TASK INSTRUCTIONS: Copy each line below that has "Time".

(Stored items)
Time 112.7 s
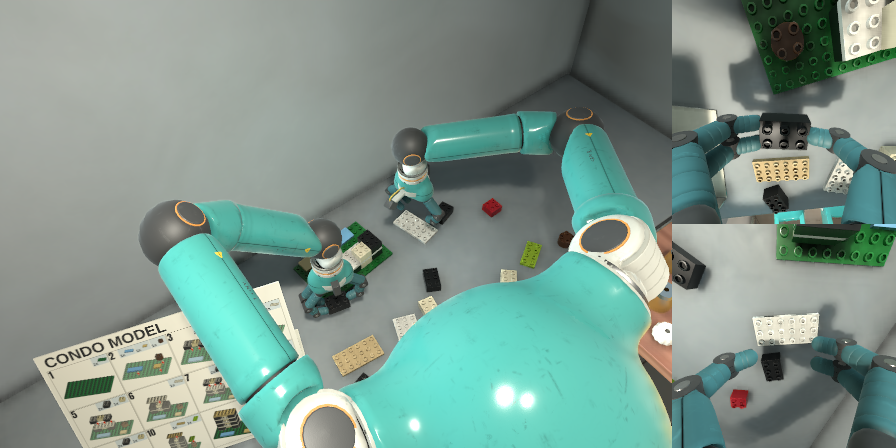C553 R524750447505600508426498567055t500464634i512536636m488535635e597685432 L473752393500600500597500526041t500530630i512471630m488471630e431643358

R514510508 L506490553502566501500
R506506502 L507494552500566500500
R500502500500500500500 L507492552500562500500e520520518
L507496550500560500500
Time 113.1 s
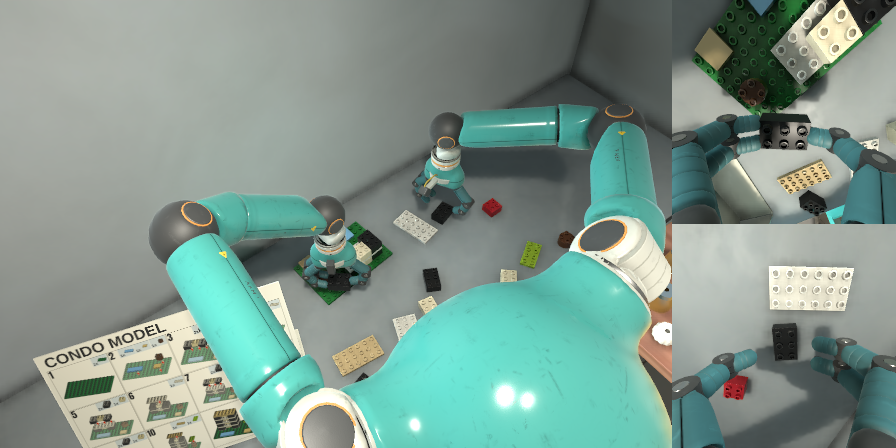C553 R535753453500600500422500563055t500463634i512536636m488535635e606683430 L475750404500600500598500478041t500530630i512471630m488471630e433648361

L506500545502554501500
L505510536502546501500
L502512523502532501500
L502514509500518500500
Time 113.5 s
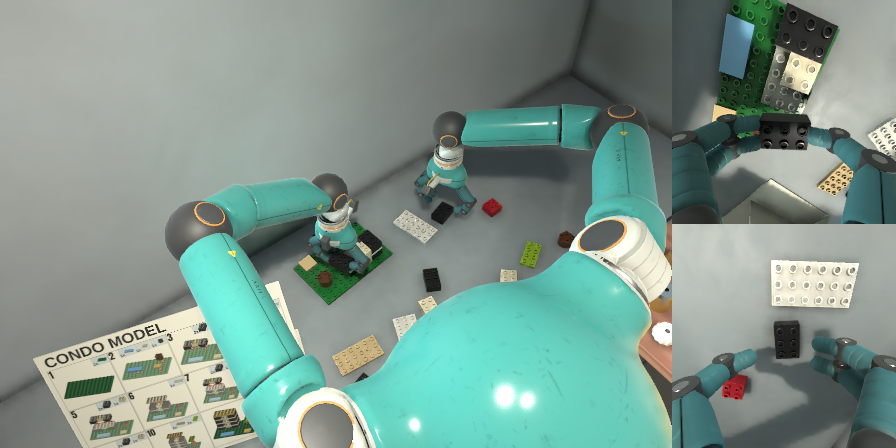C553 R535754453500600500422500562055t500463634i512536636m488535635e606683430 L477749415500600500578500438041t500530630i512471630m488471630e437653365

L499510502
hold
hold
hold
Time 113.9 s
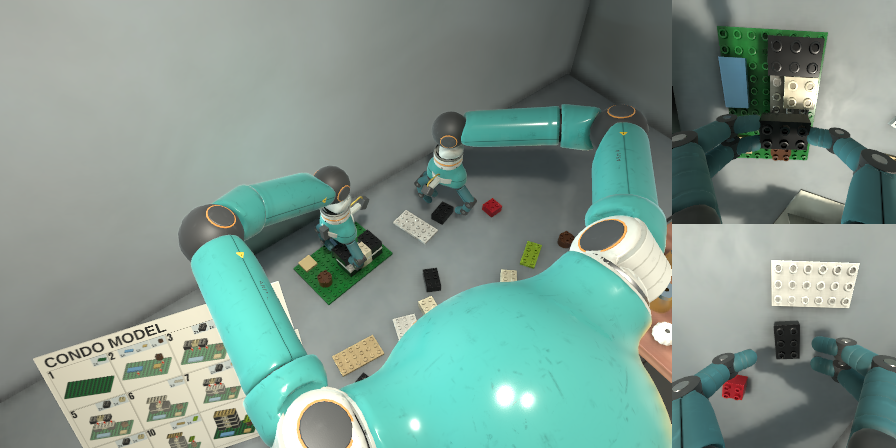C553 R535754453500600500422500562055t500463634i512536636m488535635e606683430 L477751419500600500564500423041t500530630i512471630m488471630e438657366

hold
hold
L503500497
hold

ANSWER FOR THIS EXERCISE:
Time 112.7 s
Time 113.1 s
Time 113.5 s
Time 113.9 s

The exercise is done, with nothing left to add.